37th Mayor of Tacoma
- In office January 9, 2002 – January 5, 2010
- Preceded by: Mike Crowley (interim)
- Succeeded by: Marilyn Strickland

Personal details
- Born: Tacoma, Washington, U.S.
- Party: Democratic
- Education: University of Puget Sound (BA) George Washington University (MA)

= Bill Baarsma =

American politician

Bill Baarsma is an American politician and academic who served as the 37th mayor of Tacoma, Washington from 2001 to 2009.

== Early life and education ==
Baarsma was born and raised in Tacoma, Washington, and earned a bachelor's degree in political science from the University of Puget Sound, where he was a member of Sigma Nu fraternity. Baarsma was also selected for the Scottish Rite Masonic Fellowship for graduate study at George Washington University, where he earned his master's degree and doctorate in public administration.

== Career ==
While living in Washington, D.C., Baarsma worked on the staff of Senator Henry M. Jackson and was chosen for a coveted graduate student assistantship with the United States Department of Housing and Urban Development.
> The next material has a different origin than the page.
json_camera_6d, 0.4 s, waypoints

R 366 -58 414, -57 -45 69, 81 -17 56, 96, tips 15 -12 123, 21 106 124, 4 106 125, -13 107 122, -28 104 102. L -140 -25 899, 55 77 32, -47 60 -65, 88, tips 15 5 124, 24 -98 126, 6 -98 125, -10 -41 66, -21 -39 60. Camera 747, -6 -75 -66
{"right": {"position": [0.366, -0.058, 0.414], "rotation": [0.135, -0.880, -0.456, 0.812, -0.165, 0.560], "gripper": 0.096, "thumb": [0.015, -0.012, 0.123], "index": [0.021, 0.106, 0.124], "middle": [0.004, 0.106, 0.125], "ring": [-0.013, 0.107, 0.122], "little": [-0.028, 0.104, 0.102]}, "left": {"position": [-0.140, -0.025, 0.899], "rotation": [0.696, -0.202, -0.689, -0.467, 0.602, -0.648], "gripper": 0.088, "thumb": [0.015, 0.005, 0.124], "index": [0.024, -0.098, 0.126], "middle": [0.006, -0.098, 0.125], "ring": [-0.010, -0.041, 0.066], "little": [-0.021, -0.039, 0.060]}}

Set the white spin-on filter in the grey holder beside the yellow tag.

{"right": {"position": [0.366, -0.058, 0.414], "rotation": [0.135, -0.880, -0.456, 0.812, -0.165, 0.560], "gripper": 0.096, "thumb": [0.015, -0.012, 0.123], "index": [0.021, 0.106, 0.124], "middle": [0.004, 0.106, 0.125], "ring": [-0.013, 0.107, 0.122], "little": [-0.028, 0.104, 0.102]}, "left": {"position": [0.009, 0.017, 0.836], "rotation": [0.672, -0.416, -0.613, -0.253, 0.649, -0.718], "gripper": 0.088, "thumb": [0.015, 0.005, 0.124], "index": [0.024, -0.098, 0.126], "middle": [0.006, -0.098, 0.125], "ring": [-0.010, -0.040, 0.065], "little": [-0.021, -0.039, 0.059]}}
Prior to his election as mayor, Baarsma taught business and public administration at the University of Puget Sound and served on the Tacoma City Council from 1992 to 1999.

He has also served on two Tacoma charter review commissions, and the city's 1980 redistricting committee. He was a member of the Mayors Against Illegal Guns Coalition, a bi-partisan group with a stated goal of "making the public safer by getting illegal guns off the streets." The coalition was co-chaired by then-Boston Mayor Thomas Menino and then-New York City Mayor Michael Bloomberg.

== Personal life ==
Baarsma lives in the North Tacoma, Washington with his wife, Carol.